Shard.FirstRollupReceived(c) is a read-locked accessor.

Tests:

  1. Pre-rollup window: shard with seeded Configured supply + no rollup → Phase 3 emits zero Reclaim. Mirrors brief #36’s TestBrief36_H1_EmptyNeedsAtInstall but as a regression test, not a diagnostic.
  2. Post-rollup window with empty Needs: shard receives empty rollup → flag set true → Phase 3 reclaims excess. Confirms that “operator reported zero demand” correctly triggers reclaim.
  3. Per-cluster isolation: cluster A reports, cluster B doesn’t → Phase 3 reclaims excess in A but not B. Confirms the gate is per-cluster.
  4. Restart simulation: instantiate two shards, the second post-restart; verify the second instance correctly defers reclaim until its first rollup arrives.

Migration

  1. Stage 0: ADR sign-off (this document).
  2. Stage 1: Implement the flag + Phase 3 gate. Add unit tests per the test list above. Update ADR-0027’s stage-5.1 attribution invariant comment to note this gate (no semantic change; just documenting where it lives).
  3. Stage 2: Re-run the M52.D (ADR-0035) validation under the new shard. Expect the Reclaim/Bootstrap ratio to invert (Reclaim much lower than Bootstrap, because the seed sticks until demand arrives).
  4. Stage 3: Memory entry capturing the static-stability implication so this isn’t re-derived.

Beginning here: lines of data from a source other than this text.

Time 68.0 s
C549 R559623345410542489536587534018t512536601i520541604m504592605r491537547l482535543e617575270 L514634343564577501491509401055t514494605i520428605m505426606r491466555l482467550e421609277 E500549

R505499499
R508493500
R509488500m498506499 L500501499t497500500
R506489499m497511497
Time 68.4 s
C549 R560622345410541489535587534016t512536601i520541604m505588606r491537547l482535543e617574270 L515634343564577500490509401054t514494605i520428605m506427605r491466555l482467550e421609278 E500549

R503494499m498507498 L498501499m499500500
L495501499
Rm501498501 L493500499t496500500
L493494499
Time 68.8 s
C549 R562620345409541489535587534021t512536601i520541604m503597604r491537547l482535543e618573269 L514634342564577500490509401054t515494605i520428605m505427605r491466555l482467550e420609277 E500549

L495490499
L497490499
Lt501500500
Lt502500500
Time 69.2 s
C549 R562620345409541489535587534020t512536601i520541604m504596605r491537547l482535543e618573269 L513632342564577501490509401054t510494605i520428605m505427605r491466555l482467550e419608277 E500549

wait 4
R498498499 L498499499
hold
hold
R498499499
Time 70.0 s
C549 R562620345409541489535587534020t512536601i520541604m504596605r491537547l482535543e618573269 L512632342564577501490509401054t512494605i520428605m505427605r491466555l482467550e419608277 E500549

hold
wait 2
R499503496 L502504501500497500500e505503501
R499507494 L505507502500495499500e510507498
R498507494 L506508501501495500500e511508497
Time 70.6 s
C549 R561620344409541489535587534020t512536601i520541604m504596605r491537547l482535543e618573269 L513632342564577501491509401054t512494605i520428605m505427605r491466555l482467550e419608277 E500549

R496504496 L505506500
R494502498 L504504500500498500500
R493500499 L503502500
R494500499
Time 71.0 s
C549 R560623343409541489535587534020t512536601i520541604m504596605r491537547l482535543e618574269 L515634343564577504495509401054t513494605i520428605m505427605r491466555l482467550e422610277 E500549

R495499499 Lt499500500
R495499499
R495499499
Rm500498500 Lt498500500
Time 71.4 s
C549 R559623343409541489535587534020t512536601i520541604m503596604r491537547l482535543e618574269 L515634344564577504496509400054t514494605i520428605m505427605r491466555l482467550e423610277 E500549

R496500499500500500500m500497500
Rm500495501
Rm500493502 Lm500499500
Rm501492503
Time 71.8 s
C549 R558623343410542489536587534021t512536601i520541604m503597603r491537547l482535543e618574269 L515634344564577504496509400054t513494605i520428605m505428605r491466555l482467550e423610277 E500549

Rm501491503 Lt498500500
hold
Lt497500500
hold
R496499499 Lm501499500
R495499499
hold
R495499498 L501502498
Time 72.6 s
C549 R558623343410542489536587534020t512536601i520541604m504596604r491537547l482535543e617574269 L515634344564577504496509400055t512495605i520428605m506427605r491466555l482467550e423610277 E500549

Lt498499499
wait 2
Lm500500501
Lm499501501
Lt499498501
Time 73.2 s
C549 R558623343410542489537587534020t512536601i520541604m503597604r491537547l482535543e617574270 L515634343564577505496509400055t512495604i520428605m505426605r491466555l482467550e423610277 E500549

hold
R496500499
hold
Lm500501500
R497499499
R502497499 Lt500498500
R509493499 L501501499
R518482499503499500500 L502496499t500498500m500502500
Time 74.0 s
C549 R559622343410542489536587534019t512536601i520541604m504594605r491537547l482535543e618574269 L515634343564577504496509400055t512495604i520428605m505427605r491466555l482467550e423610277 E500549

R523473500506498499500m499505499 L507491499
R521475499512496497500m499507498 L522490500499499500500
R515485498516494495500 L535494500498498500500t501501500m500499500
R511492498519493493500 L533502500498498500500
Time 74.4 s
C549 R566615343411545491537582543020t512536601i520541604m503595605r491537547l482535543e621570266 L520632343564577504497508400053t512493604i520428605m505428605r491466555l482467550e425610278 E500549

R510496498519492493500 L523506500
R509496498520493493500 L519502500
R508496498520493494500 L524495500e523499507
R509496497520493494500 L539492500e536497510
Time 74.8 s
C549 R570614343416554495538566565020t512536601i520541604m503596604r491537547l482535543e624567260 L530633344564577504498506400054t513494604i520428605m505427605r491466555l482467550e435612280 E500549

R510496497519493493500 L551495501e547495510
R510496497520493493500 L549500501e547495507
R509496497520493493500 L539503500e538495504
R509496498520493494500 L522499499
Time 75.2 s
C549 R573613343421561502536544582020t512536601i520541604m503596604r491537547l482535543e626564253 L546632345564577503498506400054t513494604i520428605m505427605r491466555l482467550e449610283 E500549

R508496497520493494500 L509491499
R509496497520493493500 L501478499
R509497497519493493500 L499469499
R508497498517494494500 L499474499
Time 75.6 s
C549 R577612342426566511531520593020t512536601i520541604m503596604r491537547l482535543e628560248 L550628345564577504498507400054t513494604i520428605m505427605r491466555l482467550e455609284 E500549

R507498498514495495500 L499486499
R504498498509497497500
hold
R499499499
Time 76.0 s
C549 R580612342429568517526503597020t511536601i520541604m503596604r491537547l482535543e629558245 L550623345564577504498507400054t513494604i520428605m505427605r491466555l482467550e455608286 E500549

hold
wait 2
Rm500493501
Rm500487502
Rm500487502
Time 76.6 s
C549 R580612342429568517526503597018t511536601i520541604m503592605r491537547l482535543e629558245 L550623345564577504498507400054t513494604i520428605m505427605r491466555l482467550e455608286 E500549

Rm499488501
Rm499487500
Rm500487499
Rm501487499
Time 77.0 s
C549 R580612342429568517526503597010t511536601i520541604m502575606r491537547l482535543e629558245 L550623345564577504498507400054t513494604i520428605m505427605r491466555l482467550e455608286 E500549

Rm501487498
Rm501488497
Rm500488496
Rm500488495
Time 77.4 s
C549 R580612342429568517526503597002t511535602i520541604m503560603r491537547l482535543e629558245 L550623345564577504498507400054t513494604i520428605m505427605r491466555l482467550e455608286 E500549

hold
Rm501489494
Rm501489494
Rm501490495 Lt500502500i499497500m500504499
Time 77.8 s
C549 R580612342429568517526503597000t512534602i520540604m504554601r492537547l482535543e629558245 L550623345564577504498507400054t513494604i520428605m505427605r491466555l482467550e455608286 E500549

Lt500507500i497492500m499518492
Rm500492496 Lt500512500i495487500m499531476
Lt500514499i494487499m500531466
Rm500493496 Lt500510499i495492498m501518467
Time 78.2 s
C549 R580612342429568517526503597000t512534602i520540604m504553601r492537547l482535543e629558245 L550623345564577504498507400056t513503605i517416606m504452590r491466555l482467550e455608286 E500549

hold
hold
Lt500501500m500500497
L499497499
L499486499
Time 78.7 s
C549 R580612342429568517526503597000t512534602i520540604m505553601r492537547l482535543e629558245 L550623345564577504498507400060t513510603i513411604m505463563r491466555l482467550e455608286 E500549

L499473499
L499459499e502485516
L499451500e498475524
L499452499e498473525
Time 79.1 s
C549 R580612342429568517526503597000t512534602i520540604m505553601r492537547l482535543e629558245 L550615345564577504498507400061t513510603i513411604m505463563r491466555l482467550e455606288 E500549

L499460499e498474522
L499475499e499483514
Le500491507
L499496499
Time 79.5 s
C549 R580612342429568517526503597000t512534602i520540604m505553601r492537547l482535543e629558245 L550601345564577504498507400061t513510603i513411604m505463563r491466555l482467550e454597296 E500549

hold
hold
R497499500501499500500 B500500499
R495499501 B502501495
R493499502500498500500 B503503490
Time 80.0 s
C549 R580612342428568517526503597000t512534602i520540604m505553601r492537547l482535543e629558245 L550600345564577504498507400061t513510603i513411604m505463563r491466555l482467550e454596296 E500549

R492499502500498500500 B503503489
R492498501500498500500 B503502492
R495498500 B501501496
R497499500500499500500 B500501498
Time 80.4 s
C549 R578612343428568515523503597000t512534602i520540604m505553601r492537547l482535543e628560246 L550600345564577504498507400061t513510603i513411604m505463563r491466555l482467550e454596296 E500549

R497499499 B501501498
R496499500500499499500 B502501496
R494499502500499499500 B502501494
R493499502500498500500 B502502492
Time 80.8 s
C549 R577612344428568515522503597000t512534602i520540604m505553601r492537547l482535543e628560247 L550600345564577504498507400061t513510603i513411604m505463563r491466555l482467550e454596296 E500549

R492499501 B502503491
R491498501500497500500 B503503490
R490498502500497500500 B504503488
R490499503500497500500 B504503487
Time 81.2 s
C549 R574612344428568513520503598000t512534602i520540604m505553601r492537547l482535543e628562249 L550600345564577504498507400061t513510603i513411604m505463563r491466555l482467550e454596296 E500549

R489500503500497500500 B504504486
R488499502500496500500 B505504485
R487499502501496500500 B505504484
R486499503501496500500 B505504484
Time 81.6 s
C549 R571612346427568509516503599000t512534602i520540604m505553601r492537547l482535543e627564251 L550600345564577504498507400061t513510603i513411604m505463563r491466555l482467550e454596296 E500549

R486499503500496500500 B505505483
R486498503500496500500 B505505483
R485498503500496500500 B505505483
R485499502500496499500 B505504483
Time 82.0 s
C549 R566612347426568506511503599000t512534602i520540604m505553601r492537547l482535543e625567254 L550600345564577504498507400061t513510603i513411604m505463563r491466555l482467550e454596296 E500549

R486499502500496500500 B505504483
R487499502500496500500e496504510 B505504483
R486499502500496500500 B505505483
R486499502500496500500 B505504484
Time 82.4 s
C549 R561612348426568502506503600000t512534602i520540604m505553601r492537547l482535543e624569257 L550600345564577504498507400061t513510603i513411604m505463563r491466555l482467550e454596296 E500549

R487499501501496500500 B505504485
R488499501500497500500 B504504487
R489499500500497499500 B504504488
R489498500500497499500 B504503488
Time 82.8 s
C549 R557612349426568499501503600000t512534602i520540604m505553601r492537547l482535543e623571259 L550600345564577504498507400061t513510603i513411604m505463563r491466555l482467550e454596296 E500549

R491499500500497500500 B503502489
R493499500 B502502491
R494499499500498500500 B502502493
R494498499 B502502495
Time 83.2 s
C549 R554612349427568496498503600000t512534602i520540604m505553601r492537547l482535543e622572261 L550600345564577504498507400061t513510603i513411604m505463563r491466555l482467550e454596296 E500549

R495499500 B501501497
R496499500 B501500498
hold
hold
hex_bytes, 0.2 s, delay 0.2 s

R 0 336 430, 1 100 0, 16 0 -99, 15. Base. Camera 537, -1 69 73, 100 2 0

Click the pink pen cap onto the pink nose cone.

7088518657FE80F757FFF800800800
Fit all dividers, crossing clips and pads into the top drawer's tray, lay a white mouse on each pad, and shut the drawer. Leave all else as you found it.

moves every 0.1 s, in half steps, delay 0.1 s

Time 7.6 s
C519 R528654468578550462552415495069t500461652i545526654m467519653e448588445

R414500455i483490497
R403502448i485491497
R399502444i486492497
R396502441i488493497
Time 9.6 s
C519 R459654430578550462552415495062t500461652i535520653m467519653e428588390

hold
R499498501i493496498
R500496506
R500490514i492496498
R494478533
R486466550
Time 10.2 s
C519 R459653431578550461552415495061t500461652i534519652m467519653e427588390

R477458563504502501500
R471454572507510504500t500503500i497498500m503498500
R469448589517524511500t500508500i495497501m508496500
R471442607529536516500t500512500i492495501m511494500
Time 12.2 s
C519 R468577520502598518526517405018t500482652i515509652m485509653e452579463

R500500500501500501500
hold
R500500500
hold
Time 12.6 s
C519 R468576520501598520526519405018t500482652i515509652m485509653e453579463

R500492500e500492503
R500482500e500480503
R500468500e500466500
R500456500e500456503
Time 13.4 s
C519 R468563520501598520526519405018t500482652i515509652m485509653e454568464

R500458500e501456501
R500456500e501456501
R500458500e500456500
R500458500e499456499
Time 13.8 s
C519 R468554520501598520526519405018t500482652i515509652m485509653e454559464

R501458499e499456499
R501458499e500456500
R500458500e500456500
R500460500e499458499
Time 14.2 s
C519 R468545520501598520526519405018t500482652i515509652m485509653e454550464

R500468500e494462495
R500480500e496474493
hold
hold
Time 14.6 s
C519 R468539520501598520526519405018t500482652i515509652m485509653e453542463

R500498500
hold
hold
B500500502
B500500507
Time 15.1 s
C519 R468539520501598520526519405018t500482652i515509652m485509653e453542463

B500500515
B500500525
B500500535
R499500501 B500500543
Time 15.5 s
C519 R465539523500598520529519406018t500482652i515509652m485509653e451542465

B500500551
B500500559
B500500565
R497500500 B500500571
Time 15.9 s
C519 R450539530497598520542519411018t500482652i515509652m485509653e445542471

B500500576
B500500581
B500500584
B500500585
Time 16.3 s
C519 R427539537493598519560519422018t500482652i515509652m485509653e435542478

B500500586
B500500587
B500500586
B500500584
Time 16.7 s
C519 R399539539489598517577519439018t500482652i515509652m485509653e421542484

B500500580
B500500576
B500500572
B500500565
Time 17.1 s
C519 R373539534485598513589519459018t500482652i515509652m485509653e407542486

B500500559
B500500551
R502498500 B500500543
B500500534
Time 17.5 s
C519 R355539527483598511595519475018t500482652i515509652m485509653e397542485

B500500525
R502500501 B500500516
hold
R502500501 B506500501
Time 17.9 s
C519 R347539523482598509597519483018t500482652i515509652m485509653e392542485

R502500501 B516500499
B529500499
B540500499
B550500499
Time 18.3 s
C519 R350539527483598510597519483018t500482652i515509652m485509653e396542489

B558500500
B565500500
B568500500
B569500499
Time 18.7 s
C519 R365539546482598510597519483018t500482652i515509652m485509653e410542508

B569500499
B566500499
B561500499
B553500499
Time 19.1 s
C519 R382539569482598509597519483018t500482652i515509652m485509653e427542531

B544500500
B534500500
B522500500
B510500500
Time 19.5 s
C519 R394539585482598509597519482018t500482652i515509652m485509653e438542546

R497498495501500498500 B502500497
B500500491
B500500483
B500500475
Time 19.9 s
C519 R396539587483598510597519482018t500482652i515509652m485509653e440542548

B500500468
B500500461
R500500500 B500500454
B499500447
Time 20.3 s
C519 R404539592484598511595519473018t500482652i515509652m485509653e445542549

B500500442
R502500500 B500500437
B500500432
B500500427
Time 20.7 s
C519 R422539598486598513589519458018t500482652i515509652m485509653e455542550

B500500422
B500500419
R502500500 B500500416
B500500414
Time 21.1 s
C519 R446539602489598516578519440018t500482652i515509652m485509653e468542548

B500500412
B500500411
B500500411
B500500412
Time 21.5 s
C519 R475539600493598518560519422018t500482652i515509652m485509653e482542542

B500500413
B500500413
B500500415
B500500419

No proto change, no operator-side change, no chart change. The fix is entirely shard-side.

Hard rules touched

This ADR strengthens the static-stability hard rule rather than touching anything else:

  • Static stability is non-negotiable (CLAUDE.md): preserved and strengthened. Before this ADR, shard restart had a fleet-drain window. After, it doesn’t.
  • No in-tree providers: unchanged.
  • No inbound listener on the cluster operator: unchanged.
  • Cost formula is fixed: unchanged.
  • Provider RPC surface unchanged: unchanged.
  • Topology constraints do not cross shard boundaries: unchanged.
  • Clusters are permanently bound to shards on first contact: unchanged.
  • Roll-ups are full replacement: unchanged. Empty rollups are still legal full-replacement reports (now correctly distinguished from “no report yet”).

References

  • ADR-0003 Shard snapshot eventual consistency on the cycle hot path.
  • ADR-0026 Scaletest harness models the Speculative tier.
  • ADR-0027 Roll-up demand is a constrained aggregate resource request — Phase 1 / Phase 3 attribution invariant.
  • ADR-0029 Phase 1 Omega-style OCC.
  • ADR-0035 Scaletest SLOs at steady state — the methodology that made this latent issue visible.